ABOUT ME
E-Mail: cornek@itu.edu.tr | Phone: +90 212 285 68 64
Cem Örnek conducts comprehensive research on material degradation and deterioration mechanisms, with a particular emphasis on localized corrosion and crack formation. His work focuses on developing advanced materials and surface engineering solutions for the automotive, steel manufacturing, energy, and biomedical industries.
His expertise includes next-generation microstructure modelling and characterization, integrating corrosion considerations into material design, innovative microstructures, and functional coatings. He employs computational and experimental approaches to investigate and enhance the hydrogen-trapping capabilities of nanoparticles and intermetallic compounds with the aim to combat hydrogen embrittlement, as well as their influence on corrosion resistance.
Dr. Örnek also specializes in tribology (friction, wear, and lubrication science) and tribocorrosion (the interplay of wear and corrosion mechanisms), focusing on the development of surface engineering solutions for high-temperature and extreme environments. His research includes advanced surface technologies, such as physical vapor deposition (PVD) coatings, aimed at improving mechanical wear resistance and corrosion protection.
In the biomedical sector, he designs biocompatible, high-corrosion-resistant, and multifunctional coatings, while also exploring the applicability of high-entropy alloys and other advanced materials. His work extends to hydrogen permeation barriers, cathodic protection strategies, and smart material systems, contributing to cutting-edge innovations in these fields.

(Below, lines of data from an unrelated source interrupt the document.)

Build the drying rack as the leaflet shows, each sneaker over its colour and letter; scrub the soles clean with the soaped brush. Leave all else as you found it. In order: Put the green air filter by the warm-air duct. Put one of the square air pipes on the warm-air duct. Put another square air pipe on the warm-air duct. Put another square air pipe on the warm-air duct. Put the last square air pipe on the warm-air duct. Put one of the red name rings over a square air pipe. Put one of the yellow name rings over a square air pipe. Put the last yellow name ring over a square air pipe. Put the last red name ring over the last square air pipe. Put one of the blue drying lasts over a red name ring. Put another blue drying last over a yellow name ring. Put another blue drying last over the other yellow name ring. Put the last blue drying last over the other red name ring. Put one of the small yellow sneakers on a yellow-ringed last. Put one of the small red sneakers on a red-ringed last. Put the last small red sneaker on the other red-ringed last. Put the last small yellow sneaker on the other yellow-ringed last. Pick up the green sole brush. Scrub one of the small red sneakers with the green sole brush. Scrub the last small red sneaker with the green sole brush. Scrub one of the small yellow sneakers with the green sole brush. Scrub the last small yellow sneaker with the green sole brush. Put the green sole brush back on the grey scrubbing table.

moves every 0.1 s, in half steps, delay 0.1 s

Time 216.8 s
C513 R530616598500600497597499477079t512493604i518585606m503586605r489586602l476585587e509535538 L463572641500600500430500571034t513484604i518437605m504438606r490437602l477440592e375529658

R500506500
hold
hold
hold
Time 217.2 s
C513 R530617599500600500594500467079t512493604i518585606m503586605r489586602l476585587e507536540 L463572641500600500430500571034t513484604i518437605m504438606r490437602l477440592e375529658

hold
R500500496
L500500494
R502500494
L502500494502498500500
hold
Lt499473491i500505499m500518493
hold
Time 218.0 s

His experimental research leverages real-time, time- and spatially-resolved operando synchrotron techniques to investigate corrosion and material degradation mechanisms under real-world conditions. Additionally, he utilizes density functional theory (DFT) modeling and computational materials science methods to analyze the role of corrosion and hydrogen embrittlement in material design.
At The Department of Metallurgical and Materials Engineering, he teaches Corrosion and Corrosion Protection, Surface Treatments, Materials Science, Statistics and Probability, and MATLAB Programming. Through his interdisciplinary research, he continues to advance innovative material solutions for the automotive, steel manufacturing, energy, and nanotechnology sectors.
He also serves as the Director of ITUnano - Nanotechnology Research Center.